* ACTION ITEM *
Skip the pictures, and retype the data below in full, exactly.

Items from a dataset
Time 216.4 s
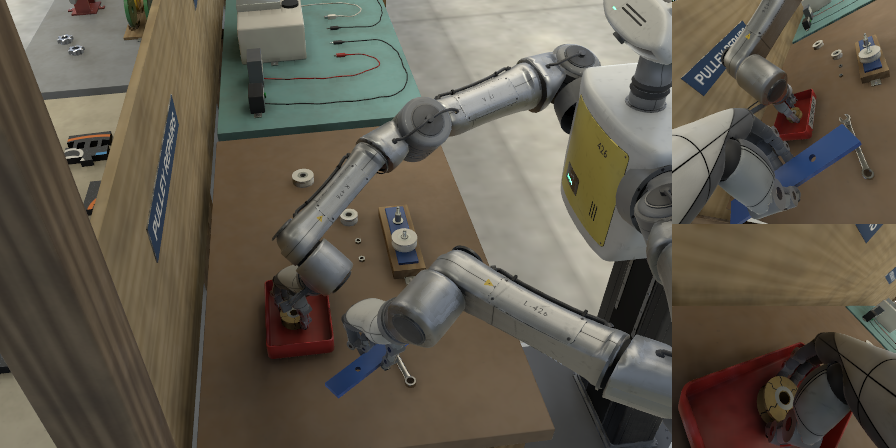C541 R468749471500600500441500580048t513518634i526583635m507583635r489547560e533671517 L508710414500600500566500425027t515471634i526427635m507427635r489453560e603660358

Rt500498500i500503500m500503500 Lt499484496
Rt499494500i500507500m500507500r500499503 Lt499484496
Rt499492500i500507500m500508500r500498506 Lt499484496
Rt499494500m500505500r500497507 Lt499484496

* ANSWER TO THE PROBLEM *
Time 216.4 s
C541 R468749471500600500441500580048t513518634i526583635m507583635r489547560e533671517 L508710414500600500566500425027t515471634i526427635m507427635r489453560e603660358

Rt500498500i500503500m500503500 Lt499484496
Rt499494500i500507500m500507500r500499503 Lt499484496
Rt499492500i500507500m500508500r500498506 Lt499484496
Rt499494500m500505500r500497507 Lt499484496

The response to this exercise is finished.